Many families in Lebanon marry their daughters when they are minors with no consideration for their rights.

Some say their priority is adherence to social customs and traditions and to "protect" the girls from "getting into trouble". They do this even if it comes at their own expense - and destroys the young girls' lives.

According to a Unicef report, more than 700 million women alive today were married before the age of 18. In 2009, Unicef said six percent of Lebanese women had married before they had reached the age of 18.

     In 2009, Unicef said six percent of Lebanese women had married before they had reached the age of 18.

The Lebanon-based women's rights NGO Abaad works with Unicef and receives EU funding. It recently released a short animated film named "Marriage is not a game".

The film tells the story of a young girl who is married to an older man. After the wedding she is stopped from going to school or seeing her friends. Her toys are thrown out and replaced with cooking utensils. The girl then has a child of her own. The film ends with a set of questions and outlines the positive reasons to ban child marriage.

Mariam and Asma

As a child, Mariam - not her real name - was deprived of an education, abused by her father and kept locked inside her family home. She only saw the outside world through a small window in her bedroom. To escape the daily beatings she married a young unemployed man and lived with him and his family.

Mariam admits it was a mistake. The physiological and physical abuse started on the first day of her marriage.

"He used to insult me. I tried to act like a woman but I couldn't. I wanted to play outside," she told al-Araby al-Jadeed. "The hardest times were when I was forced to be a servant for his brother's children. Sometimes, I would play with them."

When she could no longer bear her husband's beatings she returned to her parents' home where her father welcomed her with a savage thrashing. Hours later she tried to kill herself, but neighbours called the police. She was taken to a women's refuge run in conjunction with the Bureau for the Protection of Juveniles which looks after victims of underage marriage.

Today, Mariam is happy. She wears pink, which she loves, and walks confidently. She is waiting to sign her divorce papers so she can start a new life.

Asma grew up in an orphanage where she was beaten and frequently reminded she had been found in a garbage dump. When she turned 14, the mangers of the orphanage forced her to marry a 28-year-old man who treated her badly.
   
Watch 'Marriage is not a game' [Abaad/Unicef]


A year later she had a baby girl and Asma thought things would get better, but her husband eventually kicked her out and stopped her from seeing her daughter. Her only choice was to return to the orphanage - but it would not accept her because she was married.

She was forced to sleep on the streets and work as a prostitute to survive. One night she was arrested and ended up in juvenile prison because of her age. Eventually she was sent to the same Safe House for Women and Girls as Mariam, where she is recovering from her traumatic past.

The Safe House

The Safe House for Women and Girls organises activities to support survivors of child marriage as well as women who have been abused by their husbands or family members. It obtains restraining orders against any relatives who threaten or intimidate its residents.

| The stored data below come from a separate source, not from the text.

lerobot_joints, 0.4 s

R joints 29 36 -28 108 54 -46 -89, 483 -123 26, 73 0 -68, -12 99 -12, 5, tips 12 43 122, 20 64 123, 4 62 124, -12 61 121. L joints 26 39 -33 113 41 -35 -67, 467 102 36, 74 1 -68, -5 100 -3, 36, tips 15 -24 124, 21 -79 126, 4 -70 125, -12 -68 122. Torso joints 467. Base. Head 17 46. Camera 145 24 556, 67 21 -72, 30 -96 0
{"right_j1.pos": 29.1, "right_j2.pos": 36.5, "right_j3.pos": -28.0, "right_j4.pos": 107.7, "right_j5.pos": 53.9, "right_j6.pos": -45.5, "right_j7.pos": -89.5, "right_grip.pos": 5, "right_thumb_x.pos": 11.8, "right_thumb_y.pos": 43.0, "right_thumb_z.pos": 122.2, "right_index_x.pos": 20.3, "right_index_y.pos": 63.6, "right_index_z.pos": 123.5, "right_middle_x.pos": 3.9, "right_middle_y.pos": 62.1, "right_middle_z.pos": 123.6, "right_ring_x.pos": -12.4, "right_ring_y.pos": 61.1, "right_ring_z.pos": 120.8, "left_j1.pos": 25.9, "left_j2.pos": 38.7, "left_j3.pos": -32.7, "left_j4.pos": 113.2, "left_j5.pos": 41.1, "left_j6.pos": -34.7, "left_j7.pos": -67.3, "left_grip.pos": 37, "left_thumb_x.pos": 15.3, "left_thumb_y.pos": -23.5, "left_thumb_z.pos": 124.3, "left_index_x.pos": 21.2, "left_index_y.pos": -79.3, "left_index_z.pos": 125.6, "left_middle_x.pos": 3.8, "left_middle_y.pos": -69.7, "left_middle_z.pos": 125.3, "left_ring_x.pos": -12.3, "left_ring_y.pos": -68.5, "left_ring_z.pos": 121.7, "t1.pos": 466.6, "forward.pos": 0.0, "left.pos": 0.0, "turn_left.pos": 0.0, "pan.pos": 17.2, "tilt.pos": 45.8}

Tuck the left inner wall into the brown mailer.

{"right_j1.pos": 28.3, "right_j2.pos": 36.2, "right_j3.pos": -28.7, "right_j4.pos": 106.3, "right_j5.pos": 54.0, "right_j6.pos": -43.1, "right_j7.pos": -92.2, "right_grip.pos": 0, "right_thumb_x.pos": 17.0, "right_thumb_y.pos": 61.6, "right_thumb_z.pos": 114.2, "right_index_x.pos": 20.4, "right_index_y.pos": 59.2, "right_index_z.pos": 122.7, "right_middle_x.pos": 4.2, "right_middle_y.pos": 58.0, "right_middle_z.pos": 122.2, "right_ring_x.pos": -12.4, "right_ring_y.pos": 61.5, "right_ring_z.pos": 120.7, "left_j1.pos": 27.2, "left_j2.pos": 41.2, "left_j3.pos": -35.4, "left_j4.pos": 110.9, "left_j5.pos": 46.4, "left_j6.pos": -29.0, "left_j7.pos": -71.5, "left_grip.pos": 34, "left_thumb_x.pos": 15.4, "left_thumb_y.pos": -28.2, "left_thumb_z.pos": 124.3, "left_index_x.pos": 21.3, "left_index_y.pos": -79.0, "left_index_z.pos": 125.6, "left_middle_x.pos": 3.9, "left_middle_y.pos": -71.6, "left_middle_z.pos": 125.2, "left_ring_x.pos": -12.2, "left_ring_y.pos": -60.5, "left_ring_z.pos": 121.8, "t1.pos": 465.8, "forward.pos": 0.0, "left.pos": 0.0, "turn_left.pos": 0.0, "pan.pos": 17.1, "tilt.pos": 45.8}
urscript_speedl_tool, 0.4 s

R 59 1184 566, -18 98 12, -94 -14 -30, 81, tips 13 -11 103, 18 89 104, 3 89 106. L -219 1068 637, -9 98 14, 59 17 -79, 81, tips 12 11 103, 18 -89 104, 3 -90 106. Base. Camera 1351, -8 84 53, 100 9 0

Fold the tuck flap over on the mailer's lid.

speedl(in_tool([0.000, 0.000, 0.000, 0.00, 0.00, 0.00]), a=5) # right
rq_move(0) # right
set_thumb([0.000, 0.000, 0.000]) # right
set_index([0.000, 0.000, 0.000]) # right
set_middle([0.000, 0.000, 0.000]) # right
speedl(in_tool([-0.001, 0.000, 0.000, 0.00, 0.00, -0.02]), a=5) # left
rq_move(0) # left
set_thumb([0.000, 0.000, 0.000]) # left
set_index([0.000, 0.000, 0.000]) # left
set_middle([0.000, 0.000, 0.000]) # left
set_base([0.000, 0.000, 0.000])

Lama Najjar, who is head of coordination and communication for Abaad, said the safe house looks after young women for four months at a time and tries to boost their self-confidence and help them face their troubles. A court's decision may be taken to extend their stay if needed. The women are then moved to other associations who can provide further support.

Najjar explained that it is difficult for many of the girls to obtain a divorce because their marriages were not registered in the courts. She also outlines the need for well-trained social workers to help the girls.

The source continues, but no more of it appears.